“You have to weave the good things you want into your life” is the motto of weavers Viridiana and her husband Jesús, passed down by Viridiana’s ninety-year old great-grandmother who also wove rugs and clothing just as they do today. They live with their extended family in Teotitlán del Valle, Oaxaca, in a sprawling wood and adobe house.

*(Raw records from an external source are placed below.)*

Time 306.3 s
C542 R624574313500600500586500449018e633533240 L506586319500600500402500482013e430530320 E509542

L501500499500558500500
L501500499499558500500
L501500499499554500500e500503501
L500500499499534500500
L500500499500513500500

Set into a hillside with views of the mountains across a wide green valley, their home and place of work embodies great-grandma’s wisdom. Bags of raw wool lean against the walls. Bunches of dried plants wait to be ground in a stone mortar and pestle called a molcajete. Elegantly simple hand-made looms sit under an outdoor covered porch, unfinished rugs and skeins of wool resting on the vertical ribbing of white threads waiting for the weavers’ hands. Piles of finished rugs are evidence that here, life is an everyday creative endeavor, asking only for full participation.
Everyone helps with the time-consuming processes that precede the actual weaving. High-quality wool must be cleaned, carded, and spun. Native plants, natural minerals, and the dried carcasses of the tiny insect called Cochineal are gathered for the dyes—some color formulas known for centuries, others newly created through experimentation. The spun wool is dyed in large pots over outdoor fires, dried in the sun, and hung like brilliant decorations in the family’s home.

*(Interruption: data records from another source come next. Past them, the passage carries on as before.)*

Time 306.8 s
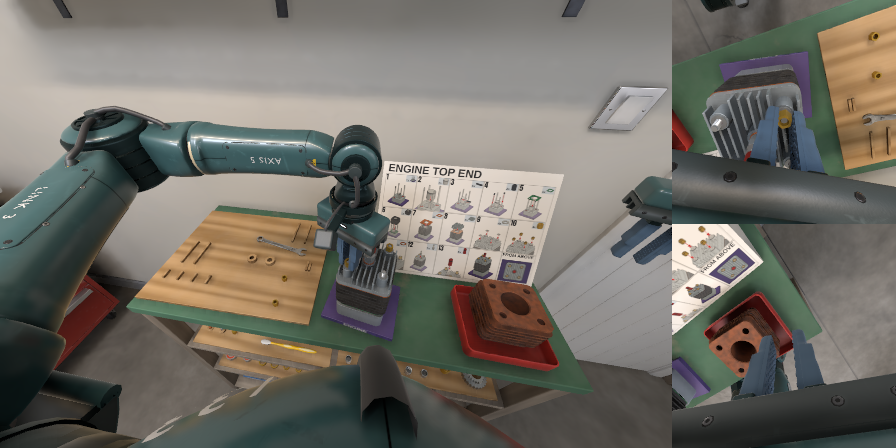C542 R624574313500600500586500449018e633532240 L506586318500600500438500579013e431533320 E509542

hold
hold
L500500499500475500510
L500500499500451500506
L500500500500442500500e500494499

I fell in love with a gray wool shawl the day we visited Viridiana and Jesús. Wearing it on cool nights keeps me deliciously warm, and its handmade artful spirit passed down through generations whispers great-grandmother’s wisdom—to weave a good life is a labor of patience and attention, time and ingenuity, collaboration and love.
During this holiday season, what family wisdom is speaking to you?